Larsen & Toubro Receives Observation Letters for Proposed Scheme of Arrangement with L&T Realty Properties

Larsen & Toubro Limited (L&T) has received ‘Observation Letters’ from both the BSE Limited and the National Stock Exchange of India for its proposed Scheme of Arrangement involving L&T Realty Properties Limited (LTRPL). The scheme, which involves L&T as the Transferor Company, is now proceeding to the next regulatory stage. The observation letters, dated March 18 and March 19, 2026, confirm no adverse observations concerning listing compliance requirements, enabling L&T to file the scheme with the Hon’ble NCLT.

Stock Exchanges Issue Observations on Scheme of Arrangement

Larsen & Toubro Limited announced that it has successfully received Observation Letters from the Bombay Stock Exchange (BSE) and the National Stock Exchange of India (NSE) regarding the proposed Scheme of Arrangement. This scheme involves the transfer of assets and liabilities between Larsen & Toubro Limited, acting as the Transferor Company (L&T), and L&T Realty Properties Limited, acting as the Transferee Company (LTRPL).

The letters, issued on March 18, 2026 (BSE) and March 19, 2026 (NSE), confirm that the stock exchanges have no adverse observations concerning the listing and disclosure requirements associated with the arrangement. This critical clearance allows the company to move forward with filing the requisite documentation with the Hon’ble National Company Law Tribunal (NCLT).
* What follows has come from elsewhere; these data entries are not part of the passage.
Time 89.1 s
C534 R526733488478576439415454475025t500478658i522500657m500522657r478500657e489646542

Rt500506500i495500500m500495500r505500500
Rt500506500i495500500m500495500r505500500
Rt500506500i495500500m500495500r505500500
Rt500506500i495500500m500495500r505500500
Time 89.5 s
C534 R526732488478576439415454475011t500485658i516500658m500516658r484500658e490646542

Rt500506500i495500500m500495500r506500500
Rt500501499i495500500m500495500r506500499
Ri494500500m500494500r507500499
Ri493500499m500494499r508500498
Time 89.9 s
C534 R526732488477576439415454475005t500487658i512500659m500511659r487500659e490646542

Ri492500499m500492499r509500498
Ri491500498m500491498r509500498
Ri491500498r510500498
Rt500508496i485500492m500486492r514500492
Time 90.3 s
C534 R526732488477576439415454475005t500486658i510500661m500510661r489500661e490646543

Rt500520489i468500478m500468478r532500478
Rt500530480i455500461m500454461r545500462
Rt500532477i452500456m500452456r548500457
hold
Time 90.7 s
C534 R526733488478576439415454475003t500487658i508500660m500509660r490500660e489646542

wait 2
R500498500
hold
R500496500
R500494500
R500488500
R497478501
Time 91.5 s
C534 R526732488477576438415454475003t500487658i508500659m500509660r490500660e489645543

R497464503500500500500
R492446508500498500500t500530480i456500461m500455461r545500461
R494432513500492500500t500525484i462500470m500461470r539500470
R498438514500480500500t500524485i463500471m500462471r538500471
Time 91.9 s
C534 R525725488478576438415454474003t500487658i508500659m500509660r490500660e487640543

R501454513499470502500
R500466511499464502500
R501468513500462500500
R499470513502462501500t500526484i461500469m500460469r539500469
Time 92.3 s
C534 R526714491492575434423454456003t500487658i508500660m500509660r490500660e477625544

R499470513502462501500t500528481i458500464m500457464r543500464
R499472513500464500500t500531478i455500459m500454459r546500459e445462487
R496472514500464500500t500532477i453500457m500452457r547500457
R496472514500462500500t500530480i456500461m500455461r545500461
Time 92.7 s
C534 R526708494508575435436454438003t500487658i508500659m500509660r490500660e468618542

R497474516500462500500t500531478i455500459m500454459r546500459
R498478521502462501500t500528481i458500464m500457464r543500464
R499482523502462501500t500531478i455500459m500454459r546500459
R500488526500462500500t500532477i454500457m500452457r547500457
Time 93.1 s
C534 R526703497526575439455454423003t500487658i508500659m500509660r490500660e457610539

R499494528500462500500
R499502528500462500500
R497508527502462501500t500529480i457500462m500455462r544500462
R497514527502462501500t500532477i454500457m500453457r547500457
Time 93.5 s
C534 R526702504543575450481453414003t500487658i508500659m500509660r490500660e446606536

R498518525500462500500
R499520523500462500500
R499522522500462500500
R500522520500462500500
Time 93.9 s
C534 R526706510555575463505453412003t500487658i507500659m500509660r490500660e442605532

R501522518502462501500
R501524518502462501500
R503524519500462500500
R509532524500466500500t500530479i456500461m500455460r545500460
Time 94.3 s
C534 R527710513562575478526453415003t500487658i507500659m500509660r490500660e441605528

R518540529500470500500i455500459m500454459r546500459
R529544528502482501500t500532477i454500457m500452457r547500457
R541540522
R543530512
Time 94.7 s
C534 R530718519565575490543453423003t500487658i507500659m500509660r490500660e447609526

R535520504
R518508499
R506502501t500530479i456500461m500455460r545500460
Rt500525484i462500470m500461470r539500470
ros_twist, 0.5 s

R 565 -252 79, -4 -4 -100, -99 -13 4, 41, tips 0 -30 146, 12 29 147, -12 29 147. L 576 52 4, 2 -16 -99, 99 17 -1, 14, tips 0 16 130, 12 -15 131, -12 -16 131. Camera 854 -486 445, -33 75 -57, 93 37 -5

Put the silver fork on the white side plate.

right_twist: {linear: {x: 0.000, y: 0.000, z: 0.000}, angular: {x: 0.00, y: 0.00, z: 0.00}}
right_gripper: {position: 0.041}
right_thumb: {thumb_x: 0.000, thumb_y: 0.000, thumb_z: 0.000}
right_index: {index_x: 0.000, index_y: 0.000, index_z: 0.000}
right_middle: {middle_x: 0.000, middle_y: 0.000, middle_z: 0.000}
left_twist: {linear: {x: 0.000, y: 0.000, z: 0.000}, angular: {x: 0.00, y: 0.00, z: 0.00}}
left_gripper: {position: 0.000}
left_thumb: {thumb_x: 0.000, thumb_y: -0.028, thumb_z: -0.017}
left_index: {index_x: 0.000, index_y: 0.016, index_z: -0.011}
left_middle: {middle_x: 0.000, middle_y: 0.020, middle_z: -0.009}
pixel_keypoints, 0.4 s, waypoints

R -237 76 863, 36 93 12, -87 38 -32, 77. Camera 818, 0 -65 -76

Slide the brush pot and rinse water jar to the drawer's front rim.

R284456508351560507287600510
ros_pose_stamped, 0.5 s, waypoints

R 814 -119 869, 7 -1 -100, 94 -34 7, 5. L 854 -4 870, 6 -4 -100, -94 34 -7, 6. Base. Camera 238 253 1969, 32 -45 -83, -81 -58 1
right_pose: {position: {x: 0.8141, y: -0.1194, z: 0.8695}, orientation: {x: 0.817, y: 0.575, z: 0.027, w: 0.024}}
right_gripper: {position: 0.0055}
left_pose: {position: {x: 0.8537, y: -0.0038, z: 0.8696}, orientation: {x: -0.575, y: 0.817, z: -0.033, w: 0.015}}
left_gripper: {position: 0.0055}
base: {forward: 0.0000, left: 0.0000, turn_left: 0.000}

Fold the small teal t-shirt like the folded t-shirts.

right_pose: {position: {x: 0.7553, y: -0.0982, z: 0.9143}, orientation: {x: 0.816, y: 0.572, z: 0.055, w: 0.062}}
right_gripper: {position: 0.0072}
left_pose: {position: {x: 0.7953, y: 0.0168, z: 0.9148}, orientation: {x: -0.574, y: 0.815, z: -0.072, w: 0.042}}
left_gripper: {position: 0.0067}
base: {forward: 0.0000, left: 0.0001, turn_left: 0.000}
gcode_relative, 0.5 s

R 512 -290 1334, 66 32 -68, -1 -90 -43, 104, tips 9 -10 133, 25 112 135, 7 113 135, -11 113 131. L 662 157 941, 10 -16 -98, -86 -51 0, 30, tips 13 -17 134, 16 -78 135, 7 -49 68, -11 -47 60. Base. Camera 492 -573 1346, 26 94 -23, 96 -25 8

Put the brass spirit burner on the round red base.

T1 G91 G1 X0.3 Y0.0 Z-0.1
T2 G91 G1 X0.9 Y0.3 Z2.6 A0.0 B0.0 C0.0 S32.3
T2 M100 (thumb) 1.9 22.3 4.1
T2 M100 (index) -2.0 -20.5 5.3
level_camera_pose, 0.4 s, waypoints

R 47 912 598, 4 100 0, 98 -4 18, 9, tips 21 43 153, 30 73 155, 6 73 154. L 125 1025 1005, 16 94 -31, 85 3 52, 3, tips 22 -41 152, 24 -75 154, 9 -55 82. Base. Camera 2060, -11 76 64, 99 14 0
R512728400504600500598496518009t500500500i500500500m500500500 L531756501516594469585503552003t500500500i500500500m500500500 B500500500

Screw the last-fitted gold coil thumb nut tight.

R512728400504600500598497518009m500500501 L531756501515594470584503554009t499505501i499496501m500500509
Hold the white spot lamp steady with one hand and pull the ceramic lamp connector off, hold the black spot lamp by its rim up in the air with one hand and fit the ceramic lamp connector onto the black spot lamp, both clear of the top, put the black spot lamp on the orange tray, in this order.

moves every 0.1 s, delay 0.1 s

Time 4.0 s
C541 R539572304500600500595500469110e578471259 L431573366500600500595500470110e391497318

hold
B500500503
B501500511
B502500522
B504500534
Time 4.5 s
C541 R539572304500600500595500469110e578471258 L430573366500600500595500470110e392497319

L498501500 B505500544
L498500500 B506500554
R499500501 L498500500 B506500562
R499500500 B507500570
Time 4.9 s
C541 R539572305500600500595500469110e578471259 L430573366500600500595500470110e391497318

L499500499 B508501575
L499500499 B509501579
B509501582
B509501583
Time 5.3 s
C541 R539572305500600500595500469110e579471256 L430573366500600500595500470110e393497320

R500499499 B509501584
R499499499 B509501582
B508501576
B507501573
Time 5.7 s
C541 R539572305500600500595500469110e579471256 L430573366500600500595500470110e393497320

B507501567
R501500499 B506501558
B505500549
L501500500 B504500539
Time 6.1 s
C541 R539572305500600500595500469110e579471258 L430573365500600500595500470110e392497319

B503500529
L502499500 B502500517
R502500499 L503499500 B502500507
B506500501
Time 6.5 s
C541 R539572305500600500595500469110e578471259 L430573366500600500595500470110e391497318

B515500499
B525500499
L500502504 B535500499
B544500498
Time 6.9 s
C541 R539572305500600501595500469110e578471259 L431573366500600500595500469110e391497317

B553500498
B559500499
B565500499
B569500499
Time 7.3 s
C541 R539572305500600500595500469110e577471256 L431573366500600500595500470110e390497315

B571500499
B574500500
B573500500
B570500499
Key Conditions and Disclosures Required by Exchanges

Both exchanges mandated several conditions that L&T must adhere to while seeking shareholder and creditor approval:

  • The entities must confirm full compliance with all provisions related to the scheme, particularly those concerning disclosure requirements and timelines.
  • Disclosure of all ongoing adjudication, recovery proceedings, or enforcement actions against the listed entity, its promoters, or directors must be made to the NCLT and shareholders.
  • Any additional information submitted after the initial filing must be promptly displayed on the websites of both the listed company and the stock exchanges.
  • Financials considered for the valuation report must not be older than 6 months from the date of the No-Objection Certificate (NOC).
  • Any proposed equity shares issued under the scheme must mandatorily be in demat form only.
  • The observations from SEBI and the stock exchanges must be incorporated into the petition filed before the NCLT.

Mandatory Disclosures for Shareholders

L&T is specifically advised to ensure that the explanatory statement accompanying the resolution for shareholder approval (under Sections 230 to 232 of the Companies Act, 2013) includes comprehensive details to facilitate an informed decision:

  1. Rationale for the slump sale of the realty undertaking, expected synergies, and the cost-benefit analysis of the scheme.
  2. Detailed information regarding the Registered Valuer, the Valuation Report, and the Merchant Banker’s Fairness opinion, including the rationale for valuation methods used.
  3. Latest financials of LNTL and LRPL, not older than 6 months from the date of the NOC, must be updated on the website and included in the statement.
  4. Detailed pre- and post-scheme shareholding patterns, revenues, PAT, and EBIDTA for the last 3 years for both entities.
  5. Disclosure of the impact on reserves of both LNTL and LRPL resulting from the arrangement, including compliance with applicable accounting standards.

Validity and Next Steps

The Observation Letter from the NSE is valid for six months from March 19, 2026, within which the scheme must be submitted to the NCLT. The company has confirmed that copies of the observation letters are enclosed with this intimation and that this announcement is available on the investor relations website.